Se pretendo ser escritor

A minha amiga poetisa G. lembrou-me que hoje é dia dos seres humanos que escrevem. Coincidentemente, estava a organizar meus textos mais antigos e deparei-me com este curioso manifesto (na falta de melhor termo) que escrevi em 2009, aquando vivia para São Petersburgo. Eu tinha 24 anos na altura.


SE PRETENDO SER ESCRITOR

Hoje eu moro na Rússia, perto da antiga casa do Dostoiévski. Hoje eu pretendo ser escritor.

As pessoas que me leram (basicamente: mãe, pai, o editor de suplementos do Correio Braziliense, namorada, uma prima que mora em Ipanema) disseram que minhas estórias são melancólicas, introspectivas, «têm qualquer coisa de crua ali», sinceridade etc.

Se pretendo ser escritor, que tipo de escritor pretendo ser:

Há os escritores ácidos.
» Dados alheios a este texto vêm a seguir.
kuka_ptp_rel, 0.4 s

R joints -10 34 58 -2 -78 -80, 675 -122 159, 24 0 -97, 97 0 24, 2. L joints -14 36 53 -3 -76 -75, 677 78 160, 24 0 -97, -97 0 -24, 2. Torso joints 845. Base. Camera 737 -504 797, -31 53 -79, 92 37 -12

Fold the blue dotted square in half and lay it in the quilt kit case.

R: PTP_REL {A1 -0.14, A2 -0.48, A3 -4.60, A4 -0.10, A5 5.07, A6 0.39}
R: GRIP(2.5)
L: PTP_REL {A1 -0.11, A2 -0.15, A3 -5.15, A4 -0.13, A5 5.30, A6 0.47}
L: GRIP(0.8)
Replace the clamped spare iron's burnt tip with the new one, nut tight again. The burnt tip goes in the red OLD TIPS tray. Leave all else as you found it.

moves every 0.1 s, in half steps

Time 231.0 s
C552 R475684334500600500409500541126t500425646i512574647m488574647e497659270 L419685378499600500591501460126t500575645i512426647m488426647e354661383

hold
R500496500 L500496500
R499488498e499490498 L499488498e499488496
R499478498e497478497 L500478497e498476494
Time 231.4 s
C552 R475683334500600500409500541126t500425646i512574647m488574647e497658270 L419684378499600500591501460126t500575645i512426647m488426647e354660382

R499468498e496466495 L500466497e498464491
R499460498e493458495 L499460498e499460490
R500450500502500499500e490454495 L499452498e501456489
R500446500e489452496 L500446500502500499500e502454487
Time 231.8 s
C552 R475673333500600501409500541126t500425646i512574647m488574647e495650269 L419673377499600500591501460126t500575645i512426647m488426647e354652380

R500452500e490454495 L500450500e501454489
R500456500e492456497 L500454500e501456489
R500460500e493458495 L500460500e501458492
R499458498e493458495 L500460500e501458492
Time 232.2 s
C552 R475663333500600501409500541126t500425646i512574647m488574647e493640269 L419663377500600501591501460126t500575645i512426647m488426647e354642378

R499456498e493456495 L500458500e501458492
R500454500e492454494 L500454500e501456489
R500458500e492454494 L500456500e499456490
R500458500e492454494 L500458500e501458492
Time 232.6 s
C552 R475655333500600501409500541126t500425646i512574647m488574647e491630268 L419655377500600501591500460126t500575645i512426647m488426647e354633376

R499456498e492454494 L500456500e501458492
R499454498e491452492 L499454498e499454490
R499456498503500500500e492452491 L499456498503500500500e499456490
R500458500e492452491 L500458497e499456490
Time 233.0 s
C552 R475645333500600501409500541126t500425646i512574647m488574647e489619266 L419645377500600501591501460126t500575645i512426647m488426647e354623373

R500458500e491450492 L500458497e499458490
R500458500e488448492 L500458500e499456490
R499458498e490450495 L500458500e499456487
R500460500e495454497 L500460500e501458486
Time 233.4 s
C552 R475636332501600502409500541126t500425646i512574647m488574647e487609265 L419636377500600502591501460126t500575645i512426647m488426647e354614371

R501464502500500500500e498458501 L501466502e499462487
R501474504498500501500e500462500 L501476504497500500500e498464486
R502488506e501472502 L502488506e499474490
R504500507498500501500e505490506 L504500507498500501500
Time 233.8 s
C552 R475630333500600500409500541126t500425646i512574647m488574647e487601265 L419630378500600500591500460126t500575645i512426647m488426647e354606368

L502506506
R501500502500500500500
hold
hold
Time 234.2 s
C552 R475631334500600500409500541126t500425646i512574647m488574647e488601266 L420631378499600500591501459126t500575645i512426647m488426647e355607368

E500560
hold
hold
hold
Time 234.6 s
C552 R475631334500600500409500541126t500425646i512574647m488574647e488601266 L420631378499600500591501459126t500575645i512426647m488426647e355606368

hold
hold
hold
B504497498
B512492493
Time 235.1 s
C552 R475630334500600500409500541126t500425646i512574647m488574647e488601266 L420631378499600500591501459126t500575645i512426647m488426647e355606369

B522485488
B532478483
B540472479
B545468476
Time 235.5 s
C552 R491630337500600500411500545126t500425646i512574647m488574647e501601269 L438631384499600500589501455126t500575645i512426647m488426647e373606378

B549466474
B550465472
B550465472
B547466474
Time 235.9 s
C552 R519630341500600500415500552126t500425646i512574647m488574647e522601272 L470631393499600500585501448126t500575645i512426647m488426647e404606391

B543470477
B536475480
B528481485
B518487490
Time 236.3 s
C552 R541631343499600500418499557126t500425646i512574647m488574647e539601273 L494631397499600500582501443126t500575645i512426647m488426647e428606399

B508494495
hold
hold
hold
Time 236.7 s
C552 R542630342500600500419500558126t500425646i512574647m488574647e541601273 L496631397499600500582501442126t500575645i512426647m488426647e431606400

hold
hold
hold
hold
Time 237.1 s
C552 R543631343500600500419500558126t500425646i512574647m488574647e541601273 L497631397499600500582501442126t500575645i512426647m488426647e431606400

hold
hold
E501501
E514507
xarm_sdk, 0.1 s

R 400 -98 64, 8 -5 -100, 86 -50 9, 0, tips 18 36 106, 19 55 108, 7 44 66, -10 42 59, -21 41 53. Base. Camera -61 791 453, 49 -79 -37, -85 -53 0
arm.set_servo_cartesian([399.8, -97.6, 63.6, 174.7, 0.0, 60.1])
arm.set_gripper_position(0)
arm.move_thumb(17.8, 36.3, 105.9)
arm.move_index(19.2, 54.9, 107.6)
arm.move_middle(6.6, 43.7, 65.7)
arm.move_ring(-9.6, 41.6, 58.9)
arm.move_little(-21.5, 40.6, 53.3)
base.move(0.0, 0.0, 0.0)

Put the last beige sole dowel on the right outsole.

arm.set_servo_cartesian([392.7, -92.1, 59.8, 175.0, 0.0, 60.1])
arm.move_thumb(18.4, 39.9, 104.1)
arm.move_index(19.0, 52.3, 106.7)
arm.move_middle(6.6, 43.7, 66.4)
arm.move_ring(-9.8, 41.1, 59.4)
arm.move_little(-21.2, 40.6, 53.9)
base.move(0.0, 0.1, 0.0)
Escrevem para tumultuar, tirar-nos da zona de conforto. (Utilizo-me do tempo presente à guisa de estilo, mas a maioria dos autores que citarei adiante já, como se diz, bateu as botas): Hemingway, os melhores ensaios do Orwell, Christopher Hitchens, Swift, Handke, Norman Mailer, Ginsberg, S. Thompson, Bernhard, Kerouac, Burroughs, Dos Passos, Casanova, Sade, Bukowski. Outros escritores são bonzinhos e contemporizam; o sr. Chesterton, por exemplo, bonzinho, os contos alienígenas do Bradbury, bonzinhos, a prosa bucólica do Walden, idem.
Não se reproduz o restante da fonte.